Since the majority of Canadians live in the relatively narrow strip of land close to the long border with the United States, Canadians in need of urgent care are occasionally transferred to nearby American medical facilities. In some circumstances, Canadian mothers facing a high-risk delivery have given birth in American hospitals. Such children are American citizens by birthright. [31] Since, in this regard, Canadian law is similar to that of the US, children born in Canada of American parents are also Canadian citizens by birthright. [32] In both situations that birthright citizenship is passed on to their children. In some cases birth in an American hospital (sometimes called "border babies") has resulted in people living much of their lives in Canada and unknowingly never holding Canadian Citizenship, a group sometimes called Lost Canadians [33]
There are varying interpretations of the original intent of Congress, based on statements made during the congressional debate over the 14th amendment to the U.S. constitution.[34] During the original debate over the amendment Senator Jacob M. Howard of Michigan—the author of the Citizenship Clause—described the clause as excluding not only Indians but “persons born in the United States who are foreigners, aliens, who belong to the families of ambassadors or foreign ministers.” He was supported by other senators, including Edgar Cowan, Reverdy Johnson, and Senate Judiciary Committee Chairman Lyman Trumbull.[35] Howard additionally stated the word jurisdiction meant "the same jurisdiction in extent and quality as applies to every citizen of the United States now"[35] and that the United States possessed a “full and complete jurisdiction” over the person described in the amendment.[36][37][35]
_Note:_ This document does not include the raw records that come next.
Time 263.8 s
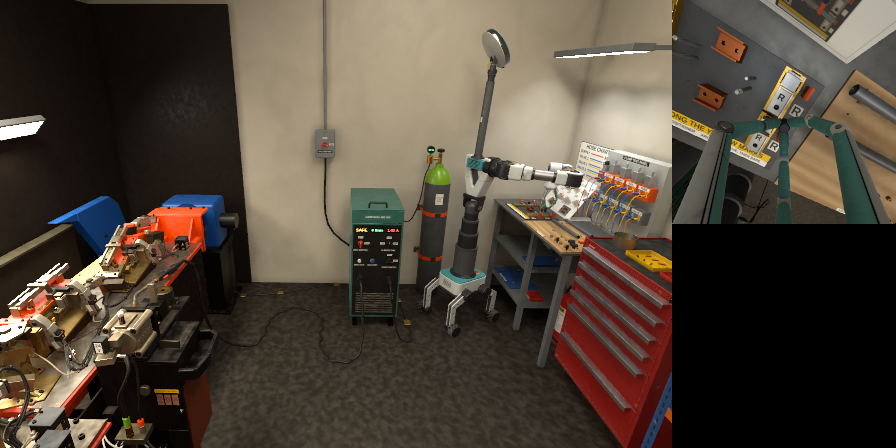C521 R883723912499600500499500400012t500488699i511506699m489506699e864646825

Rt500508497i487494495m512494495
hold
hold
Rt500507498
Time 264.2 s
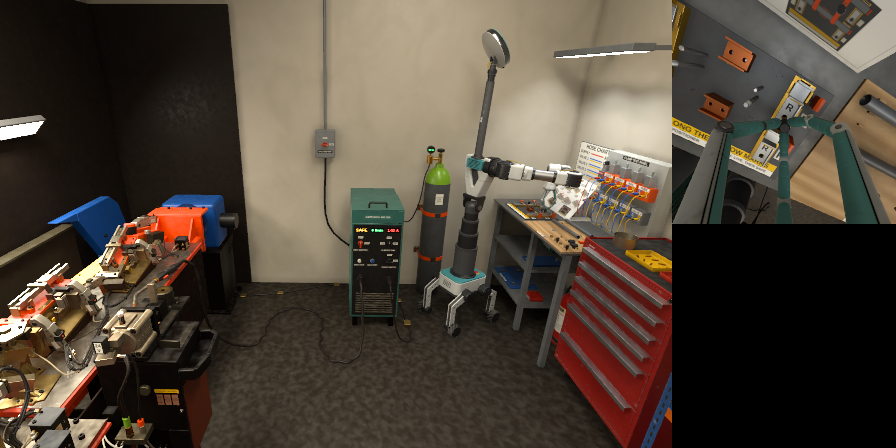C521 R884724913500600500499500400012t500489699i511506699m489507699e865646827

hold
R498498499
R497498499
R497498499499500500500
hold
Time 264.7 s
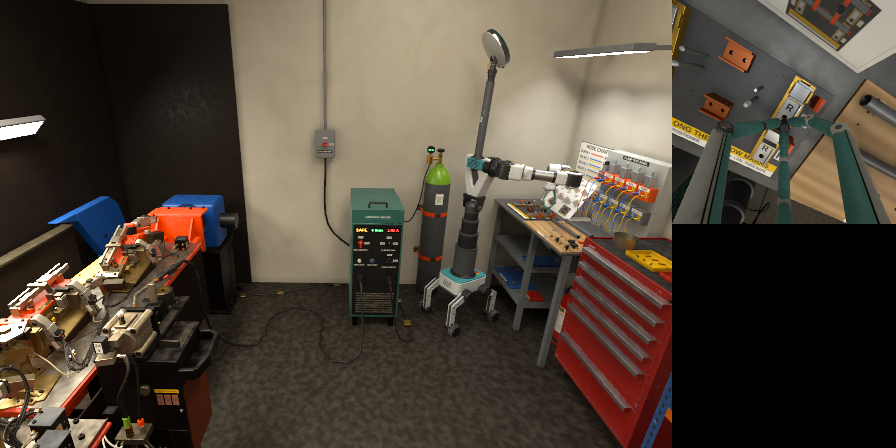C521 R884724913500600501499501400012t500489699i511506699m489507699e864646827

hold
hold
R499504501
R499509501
Other senators, including Senator John Conness,[38] supported the amendment, believing citizenship ought to be extended to children of foreigners.
In the late 1990s opposition arose over the longstanding practice of granting automatic citizenship on a jus soli basis to American-born children of illegal immigrants and tourists[39] as fears grew in some circles that the existing law encouraged parents-to-be to come to the United States to have children in order to improve the parents' chances of attaining legal residency themselves.[38][40] Some media correspondents[41][42] and public leaders, including former congressman Virgil Goode, have controversially dubbed this the "anchor baby" situation,[43][44] and politicians have proposed legislation on this basis that might alter how birthright citizenship is awarded.
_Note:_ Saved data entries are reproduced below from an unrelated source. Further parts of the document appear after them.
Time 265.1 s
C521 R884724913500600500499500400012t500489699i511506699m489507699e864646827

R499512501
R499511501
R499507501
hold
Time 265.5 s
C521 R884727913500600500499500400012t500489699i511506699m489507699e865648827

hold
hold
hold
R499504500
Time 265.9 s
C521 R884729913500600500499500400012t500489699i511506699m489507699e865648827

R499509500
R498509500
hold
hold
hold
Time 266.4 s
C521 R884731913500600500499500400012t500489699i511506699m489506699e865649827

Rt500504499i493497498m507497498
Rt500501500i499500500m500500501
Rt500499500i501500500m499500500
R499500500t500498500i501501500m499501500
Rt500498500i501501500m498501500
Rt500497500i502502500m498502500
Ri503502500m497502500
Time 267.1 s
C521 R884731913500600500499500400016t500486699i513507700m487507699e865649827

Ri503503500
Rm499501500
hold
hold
Bills have been introduced from time to time in Congress which have sought to declare U.S.-born children of foreign nationals not to be subject to the "jurisdiction" of the United States, and thus not entitled to citizenship via the 14th Amendment, unless at least one parent were a U.S. citizen or a lawful permanent resident. For example, Representative Nathan Deal (a Republican from Georgia) introduced the "Citizenship Reform Act of 2005" (H.R. 698) in the 109th Congress, and the "Birthright Citizenship Act of 2007" (H.R. 1940)[45] in the 110th Congress. Neither these nor any similar bills, however, have ever been approved by Congress.
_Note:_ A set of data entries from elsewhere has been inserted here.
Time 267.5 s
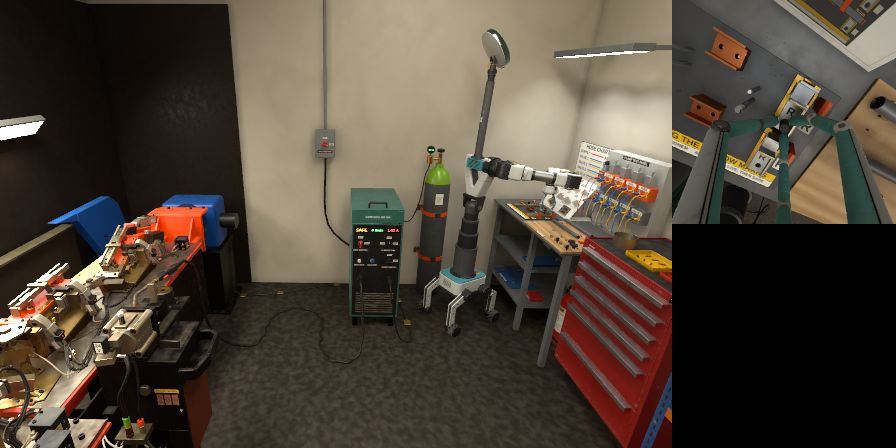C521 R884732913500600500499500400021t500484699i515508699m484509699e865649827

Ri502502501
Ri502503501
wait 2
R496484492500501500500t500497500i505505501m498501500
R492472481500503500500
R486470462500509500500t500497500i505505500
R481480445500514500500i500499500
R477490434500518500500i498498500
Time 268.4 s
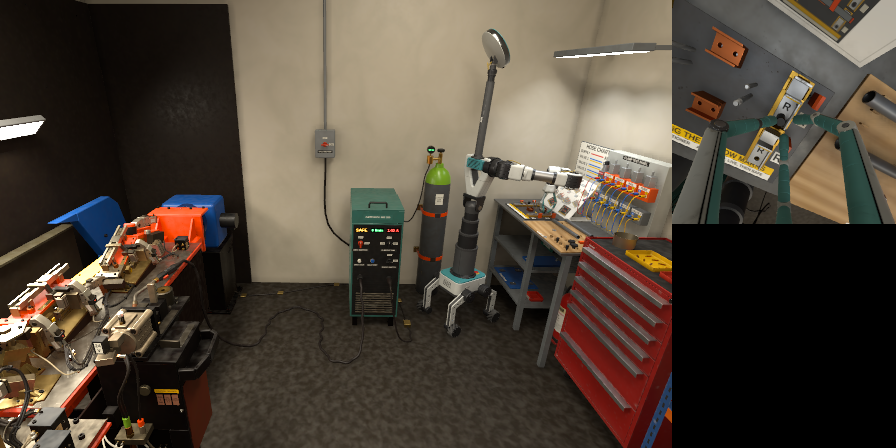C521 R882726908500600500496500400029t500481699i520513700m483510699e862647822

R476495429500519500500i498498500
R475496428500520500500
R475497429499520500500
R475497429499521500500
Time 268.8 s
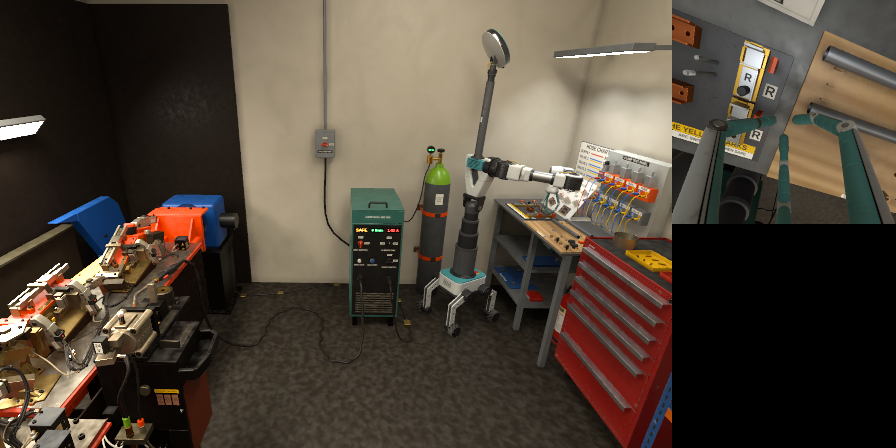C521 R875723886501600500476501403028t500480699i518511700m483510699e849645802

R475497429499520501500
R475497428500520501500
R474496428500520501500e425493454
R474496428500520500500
Some legislators, unsure whether such acts of Congress would survive court challenges, have proposed that the Citizenship Clause be changed through a constitutional amendment.[46] Senate Joint Resolution 6, introduced on January 16, 2009 in the 111th Congress, proposes such an amendment;[47] however, neither this, nor any other proposed amendment, has yet been approved by Congress for ratification by the states.